Thursday, February 01, 2007

In Honor of Black History Month

Last Saturday night, I accompanied Banana to the local dollar store to get cleaning supplies for the house. As we traipsed down each of the aisles for no reason whatsoever, it occurred to me that I was in need of shampoo. Of course the prices at a dollar store are not conducive to stocking name brand items. So I picked up a huge non-descript bottle of herbal revitalizing shampoo whose only distinction was it's bright purple lettering.

So today, I finally used it seeing as I had more time in the shower than my usual get clean before work flashes-in-the-pan. Upon opening it, I immediately was taken back to the memories of my childhood. For some reason, I was back on the pre-gentrification Fort Greene in Brooklyn, when the buses weren't so environmentally friendly. Little girls in barettes and ribbons doing double dutch at any location that offered them enough space were immediately dancing in my head. The simple scent of the shampoo took me back to the idea of blackness I always surveyed from a distance.

As a youth, I was already aware of different colors and shades of the people that lived around me. Due to early childhood experiences, I was aware that blacks and whites lived very different lifestyles. The way I was raised would be likened more to a "white" style I guess, which is why I always looked at black people with a sense of wonderment. My visits to the barbershops were like anthropological expeditions. And that shampoo smell brings me to those sauntering summers when haze made it seem like everyone was moving and everything was black and wonderful.
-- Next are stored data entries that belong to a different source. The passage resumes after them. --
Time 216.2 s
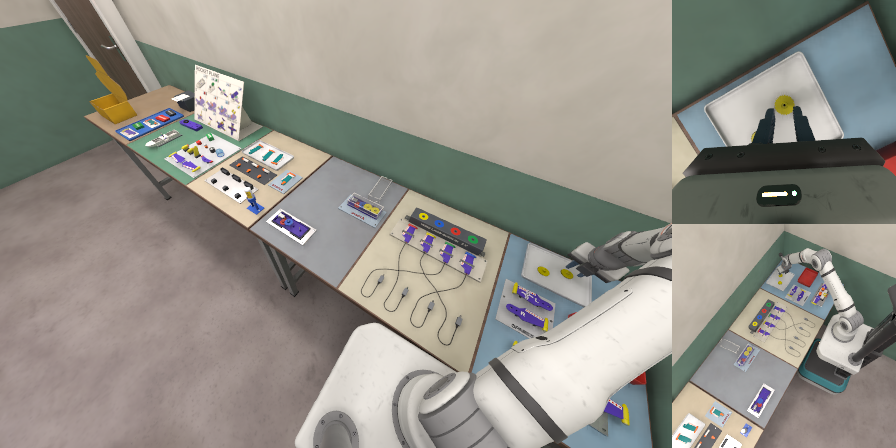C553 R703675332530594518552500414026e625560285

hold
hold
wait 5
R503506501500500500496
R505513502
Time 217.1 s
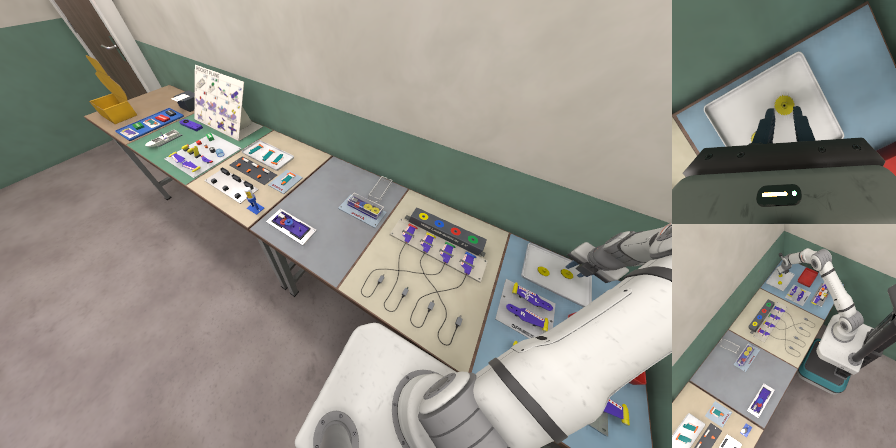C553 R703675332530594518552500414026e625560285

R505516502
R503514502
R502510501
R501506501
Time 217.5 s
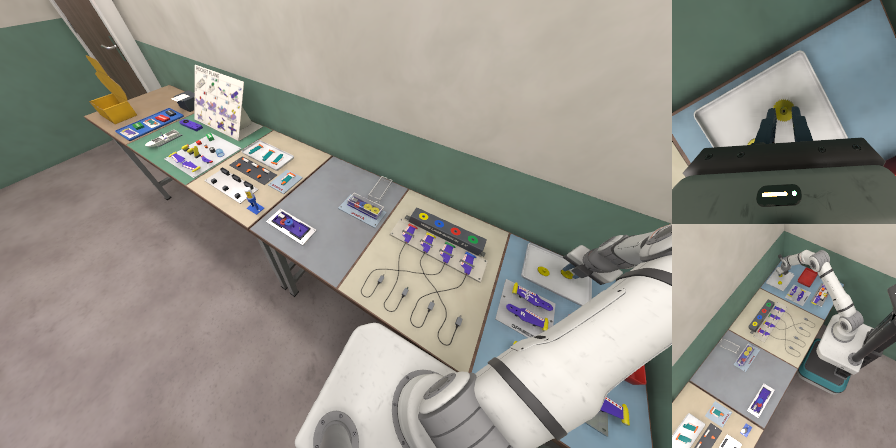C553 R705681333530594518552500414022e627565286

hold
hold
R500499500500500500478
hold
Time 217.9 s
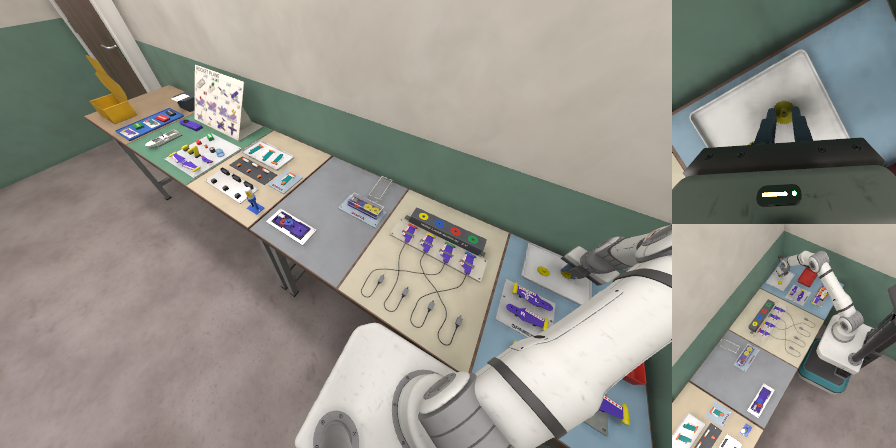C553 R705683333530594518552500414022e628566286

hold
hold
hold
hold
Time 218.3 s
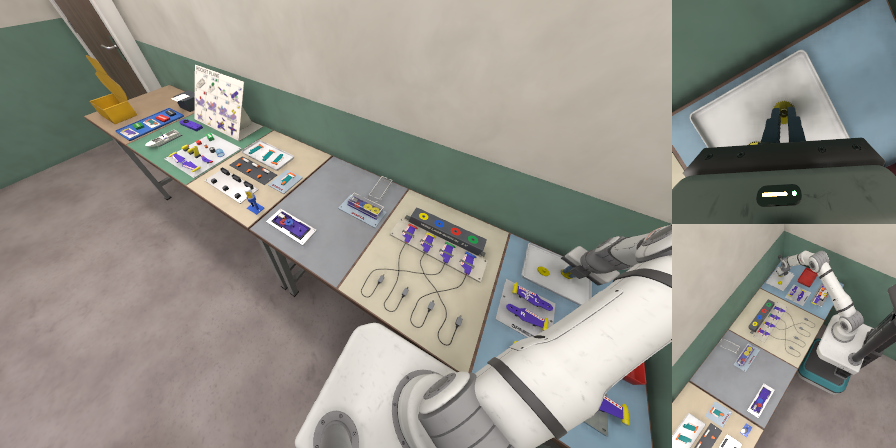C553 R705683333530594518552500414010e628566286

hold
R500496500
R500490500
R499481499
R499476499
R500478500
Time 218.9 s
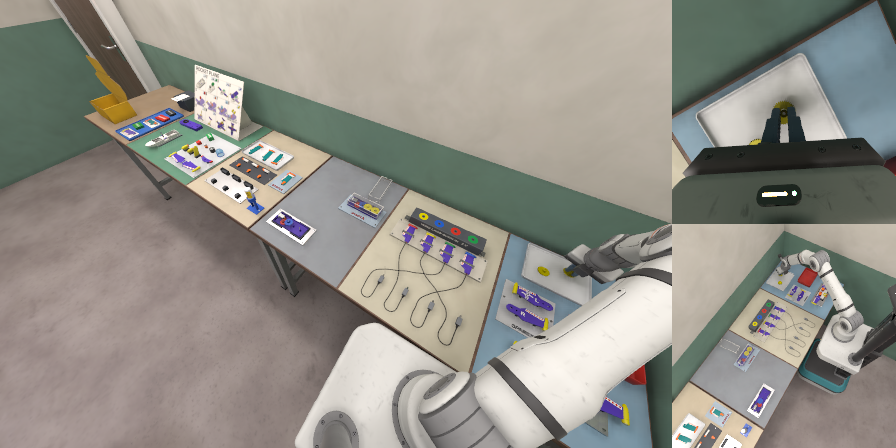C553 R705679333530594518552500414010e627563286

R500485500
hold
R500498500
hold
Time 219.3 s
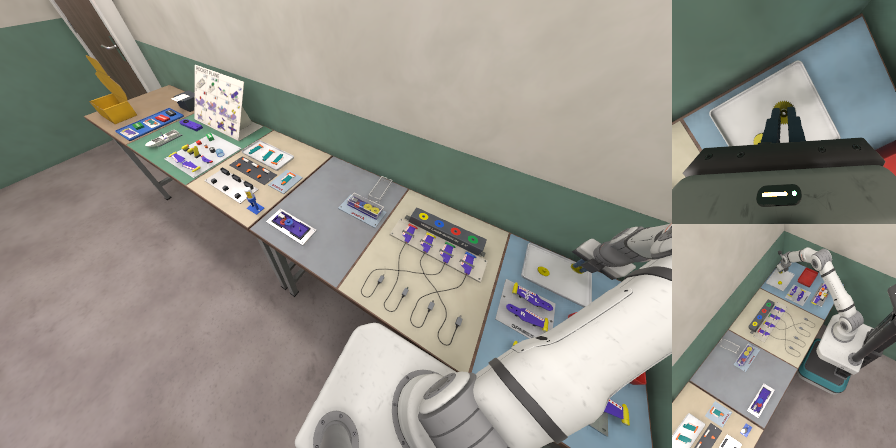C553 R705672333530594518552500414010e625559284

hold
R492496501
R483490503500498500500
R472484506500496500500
My blackness was something I never wanted to dwell upon. True it is a part of my identity, but not by any means a definitive one. I had my grunge phase with Nirvana lyrics peppering my notebook. And even though my love of hip-hop has grown, it had nothing to do with my blackness. If anything, my journey was started like most white people who enjoy the music. It was the flashy, dancing videos of the Bad Boy family that initially piqued my interest. Luckily I fell into Tribe Called quest before it was too late, but even now when I go see those groups, I still feel more in tune with the predominant white part of the audience. As the few African-Americans come to those shows, I love to look at their beauty contained in their natural hair styles and definitive features and I long to be a part of that world. I always feel as though I am a satellite orbiting that world but never really on it.

But I am proud of my melanin. I recognize that I am me and that is all I can be. I'm black and I am proud.